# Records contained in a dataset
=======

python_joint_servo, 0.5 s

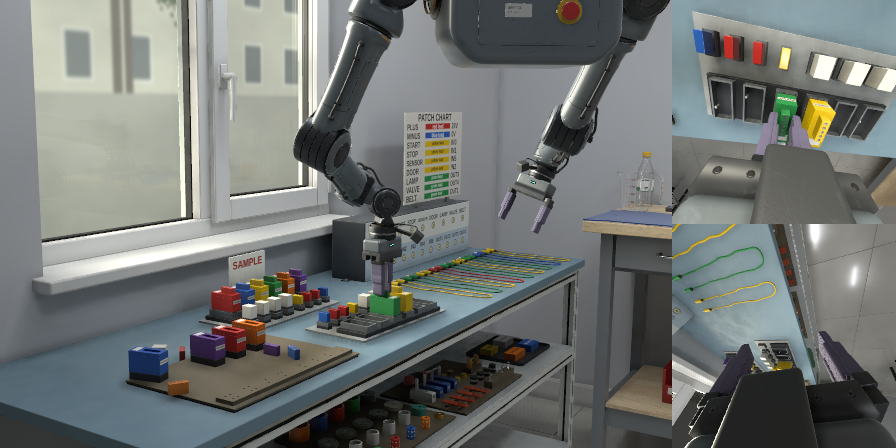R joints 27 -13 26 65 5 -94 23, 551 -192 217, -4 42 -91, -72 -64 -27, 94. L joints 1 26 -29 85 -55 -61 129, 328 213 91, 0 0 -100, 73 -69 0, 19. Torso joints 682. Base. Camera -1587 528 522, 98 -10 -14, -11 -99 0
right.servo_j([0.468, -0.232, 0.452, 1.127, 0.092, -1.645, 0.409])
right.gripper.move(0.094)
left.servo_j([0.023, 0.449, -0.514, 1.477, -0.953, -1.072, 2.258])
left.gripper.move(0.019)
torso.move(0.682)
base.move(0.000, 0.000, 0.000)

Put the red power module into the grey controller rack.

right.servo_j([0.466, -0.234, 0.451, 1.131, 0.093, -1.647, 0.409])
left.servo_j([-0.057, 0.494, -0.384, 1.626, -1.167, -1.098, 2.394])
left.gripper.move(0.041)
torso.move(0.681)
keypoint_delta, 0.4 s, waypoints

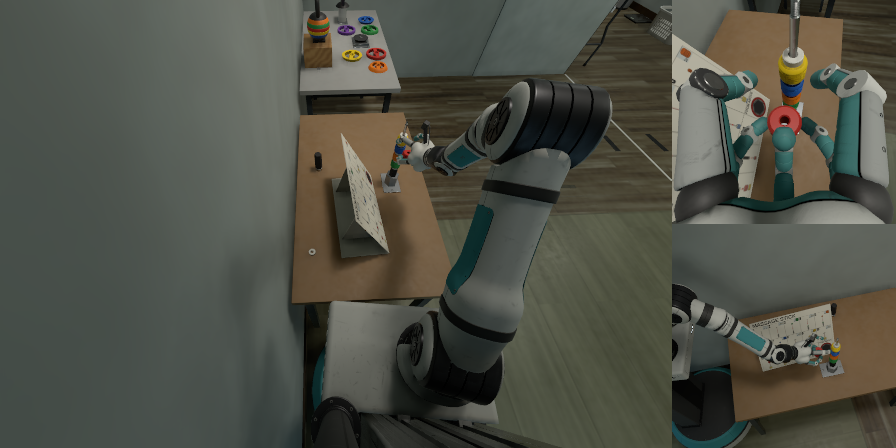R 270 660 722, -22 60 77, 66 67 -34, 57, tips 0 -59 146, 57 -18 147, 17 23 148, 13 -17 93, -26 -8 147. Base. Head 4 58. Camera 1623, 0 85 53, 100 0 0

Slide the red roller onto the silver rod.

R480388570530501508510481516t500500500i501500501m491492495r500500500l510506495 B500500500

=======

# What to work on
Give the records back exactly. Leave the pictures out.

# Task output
python_joint_servo, 0.5 s

R joints 27 -13 26 65 5 -94 23, 551 -192 217, -4 42 -91, -72 -64 -27, 94. L joints 1 26 -29 85 -55 -61 129, 328 213 91, 0 0 -100, 73 -69 0, 19. Torso joints 682. Base. Camera -1587 528 522, 98 -10 -14, -11 -99 0
right.servo_j([0.468, -0.232, 0.452, 1.127, 0.092, -1.645, 0.409])
right.gripper.move(0.094)
left.servo_j([0.023, 0.449, -0.514, 1.477, -0.953, -1.072, 2.258])
left.gripper.move(0.019)
torso.move(0.682)
base.move(0.000, 0.000, 0.000)

Put the red power module into the grey controller rack.

right.servo_j([0.466, -0.234, 0.451, 1.131, 0.093, -1.647, 0.409])
left.servo_j([-0.057, 0.494, -0.384, 1.626, -1.167, -1.098, 2.394])
left.gripper.move(0.041)
torso.move(0.681)
keypoint_delta, 0.4 s, waypoints

R 270 660 722, -22 60 77, 66 67 -34, 57, tips 0 -59 146, 57 -18 147, 17 23 148, 13 -17 93, -26 -8 147. Base. Head 4 58. Camera 1623, 0 85 53, 100 0 0

Slide the red roller onto the silver rod.

R480388570530501508510481516t500500500i501500501m491492495r500500500l510506495 B500500500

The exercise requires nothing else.